During the 4 decades that Candido Cosello Sanchez spent in the seas, he witnessed many events and went through many experiences, but a recent incident in which a killer whale took part represented a new development that this captain did not undertake.

"I've never seen anything like this in my life," Sanchez recalls. "I have never met such an event for 40 years at sea, even though I as a sailor have seen many events."

The captain of a Spanish warship says he was two nautical miles from the coast of the Spanish town of Galicia when a group of whales appeared from inside the blue waters.

The ship’s crew members were quick to record this rare footage using their cell phones, and the sailors ’voices sounded in astonishment saying,“ Wow, what a colossal creature! ”

As the whales were retreating in the water, a sailor pointed to the sea, and said, "There, they are there, they are eating the rudder of our ship."

The crew of the ship, which includes a group of experienced sailors, was amazed, so they were accustomed to seeing killer whales.

Killer whales usually attack other marine creatures, and they devour tuna, herring, seals, penguins, sea birds, dolphins, other whales and sharks, but in the past they did not target humans and ships.

Revenge and revenge

However, this trend may be on the way to change, as the killer whales approached the warship "Mirvac" in August 2020, 6 attacks were recorded within two months in the Gibraltar Pass, 4 near the coast of Portugal, and then another attack. Near the coast of Galicia.

In addition, 15 accidents occurred a month after the "Mirvac" accident occurred off the northwest coast of Spain, according to local media.

Scientists are trying to understand the causes of the unusual attacks.

At least in these cases, geography can be significant, as killer whales migrate from the coast of Andalusia, Spain, during the summer, across Portuguese waters, to reach north to the Bay of Biscay on the west coast of France, in pursuit of tuna swarms.

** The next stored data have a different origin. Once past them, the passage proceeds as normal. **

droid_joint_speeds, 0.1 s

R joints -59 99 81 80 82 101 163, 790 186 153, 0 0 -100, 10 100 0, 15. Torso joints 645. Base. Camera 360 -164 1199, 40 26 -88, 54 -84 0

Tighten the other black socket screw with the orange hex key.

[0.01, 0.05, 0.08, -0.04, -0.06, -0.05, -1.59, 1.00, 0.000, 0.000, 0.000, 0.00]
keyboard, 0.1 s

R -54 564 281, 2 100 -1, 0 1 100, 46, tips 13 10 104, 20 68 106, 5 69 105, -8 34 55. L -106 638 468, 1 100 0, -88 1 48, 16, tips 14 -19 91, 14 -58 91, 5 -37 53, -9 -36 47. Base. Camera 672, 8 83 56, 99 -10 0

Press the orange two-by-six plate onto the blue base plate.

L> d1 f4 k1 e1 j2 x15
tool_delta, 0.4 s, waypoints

Scientists say that it is known that killer whales are social creatures, and they mostly "just want to have fun." However, what is less clear is why there are so many of these sudden attacks by whales crashing into ships so hard that the crews lose control On ships and they are unable to run them, and the scientists have not come up with answers yet.

However, there is a strange theory to explain these incidents, which is revenge. Whales may be carrying out revenge operations, according to Victor Hernandez, researcher, environmental expert and award-winning author.

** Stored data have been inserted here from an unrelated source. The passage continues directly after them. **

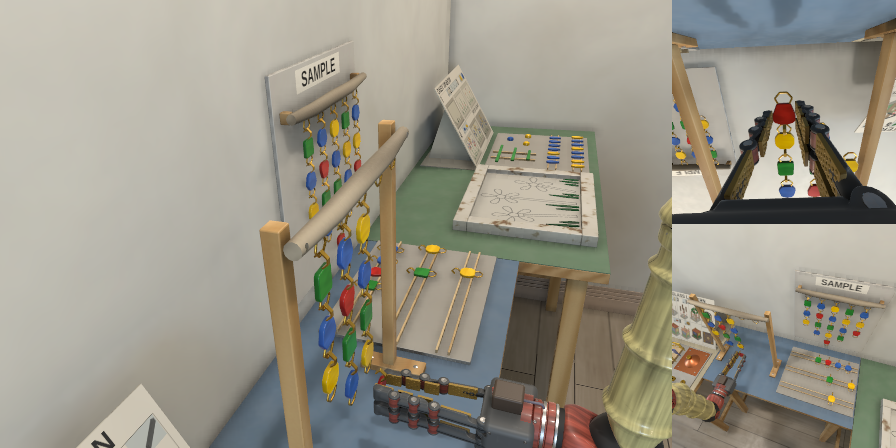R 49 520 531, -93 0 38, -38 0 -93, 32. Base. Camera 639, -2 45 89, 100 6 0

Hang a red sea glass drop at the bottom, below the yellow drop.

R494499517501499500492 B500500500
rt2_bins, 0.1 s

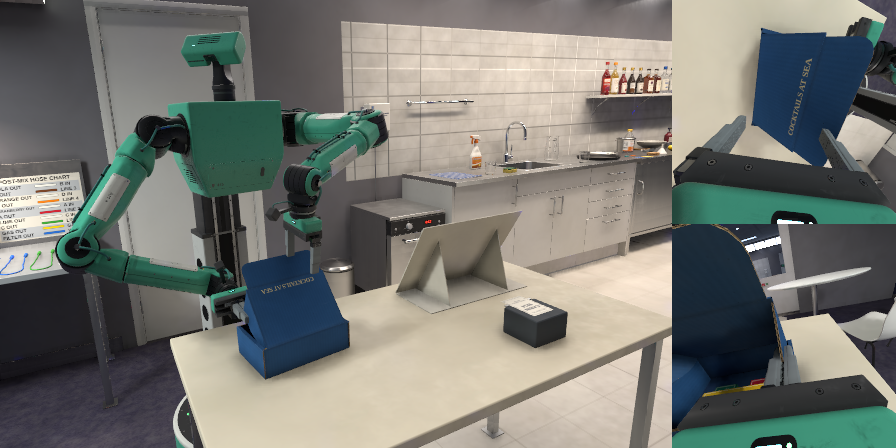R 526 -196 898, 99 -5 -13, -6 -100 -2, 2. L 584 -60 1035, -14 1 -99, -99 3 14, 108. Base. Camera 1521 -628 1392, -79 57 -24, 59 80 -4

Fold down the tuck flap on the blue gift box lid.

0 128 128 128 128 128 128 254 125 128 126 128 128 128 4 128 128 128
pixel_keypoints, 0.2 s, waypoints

He explains that a group of 13 killer whales, led by a male whale, attacked the ships in response to an accident last July in the Strait of Gibraltar when two female whales were injured by the hooked spears that are used to hunt large marine creatures.

Corona

"The fishermen and crews of whale watching vessels have seen the injured whales, and told me about it," Hernandez told Deutsche Presse-Agentur.

For her part, Maria del Carmen Rodriguez - a biologist specializing in marine mammals - proposes a different theory, expressing her belief that whale attacks are just a response to the Corona pandemic.

"Maybe the killer whales have become accustomed to the calm that months brought in by the closure of the seas," she told Spanish radio station Kobe.

"In the summer, the loud noise returned again, while the volume of ship traffic increased. The noise may have annoyed the whales, angered them, and exposed them to a kind of pressure," she added.